1. Normal RBC Physiology - The Foundation
Structure and lifespan
- Biconcave disc, ~7-8 µm diameter, no nucleus or organelles at maturity
- Lifespan: ~120 days; destroyed by splenic and hepatic macrophages (extravascular)
- Primary function: O2 transport via hemoglobin (Hb)
Hemoglobin structure
- Normal adult: 96% HbA (α₂β₂), 3% HbA2 (α₂δ₂), 1% HbF (α₂γ₂)
- O2 dissociation curve - shifted right by: ↑temperature, ↑CO2, ↑2,3-DPG, acidosis (Bohr effect)
- 2,3-DPG: stabilizes deoxygenated Hb → releases O2 to tissues
Erythropoiesis
- Stem cell → BFU-E → CFU-E → proerythroblast → basophilic → polychromatophilic → orthochromic erythroblast → reticulocyte → mature RBC
- Regulated by erythropoietin (EPO) from peritubular cells of the kidney (released in response to hypoxia)
- Requires: iron (heme), B12 and folate (DNA synthesis), protein (globin chains)
Key RBC indices (Harrison's 22e)
| Index | Formula | Normal |
|---|
| MCV | Hct/RBC × 10 | 85-95 fL |
| MCH | Hgb/RBC | 28-33 pg |
| MCHC | Hgb/Hct × 100 | 33.8-34.2 g/dL |
| RDW | Size variation | 11.5-14.5% |
- Harrison's Principles of Internal Medicine 22e, Table 66-1
2. Anemia - Definition and Classification
Definition: Hemoglobin below the lower limit of normal for age and sex. Practically:
- Men: Hb <13.5 g/dL
- Women: Hb <12 g/dL
- Pregnant women: Hb <11 g/dL
Classification by MCV (Wintrobe classification)
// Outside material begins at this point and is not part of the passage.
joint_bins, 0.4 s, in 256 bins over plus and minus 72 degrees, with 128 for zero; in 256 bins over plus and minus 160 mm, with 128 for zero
Microcytic (MCV <80 fL) - mnemonic TAILS:
- Thalassemia
- Anemia of chronic disease (often normocytic)
- Iron deficiency
- Lead poisoning / sideroblastic
- Sideroblastic anemia
Macrocytic (MCV >95 fL):
- Oval macrocytes (megaloblastic): B12 deficiency, folate deficiency, chemotherapy, myelodysplasia
- Round macrocytes (non-megaloblastic): Alcohol, liver disease, hypothyroidism, reticulocytosis
Normocytic (MCV 80-95 fL):
- Aplastic anemia, renal disease, anemia of chronic disease (early), hemolytic anemia, endocrinopathies, marrow invasion
Classification by Mechanism
Increased RBC loss/destruction (reticulocytes HIGH):
- Blood loss (acute hemorrhage)
- Hemolytic anemia (intrinsic or extrinsic defect)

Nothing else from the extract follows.